Die Richter am Oberlandesgericht	und	Dr.
verdächtigt der Antragsteller, sich als Mitglied eines Strafsenats zu seinem Nachteil einer Rechtsbeugung in Tateinheit mit der Verfolgung Unschuldiger schuldig gemacht zu haben. Sie hätten nämlich eine Rechtsbeschwerde in einer Bußgeldsache wegen unerlaubten Parkens rechtswidrig zurückgewiesen .
Die sämtlichen abgelehnten Richter haben sich für nicht befangen erklärt.
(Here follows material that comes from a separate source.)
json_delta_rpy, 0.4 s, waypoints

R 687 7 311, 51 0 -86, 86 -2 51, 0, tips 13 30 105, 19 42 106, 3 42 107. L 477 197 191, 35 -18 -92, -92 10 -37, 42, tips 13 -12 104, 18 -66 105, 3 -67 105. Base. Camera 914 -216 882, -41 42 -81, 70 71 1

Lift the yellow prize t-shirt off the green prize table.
2.	Die Ablehnungsgesuche sind formell nicht zu beanstanden. Über sie ist nach §§ 40 Abs. 4 BRAO, 6 Abs. 2 FGG, 42 ff ZPO zu entscheiden. Zuständig für die Entscheidung ist der Senat für Anwaltssachen beim Bundesgerichtshof, weil der Ehrengerichtshof für Rechtsanwälte in Saarbrücken durch das Ausscheiden der abgelehnten Mitglieder beschlußunfähig geworden ist (§ 45 Abs. 1 ZPO). Die Entscheidung über die Ablehnungsgesuche kann ohne mündliche Verhandlung ergehen
(§ 46 Abs. 1 ZPO).
3.	Die Ablehnungsgesuche haben keinen Erfolg.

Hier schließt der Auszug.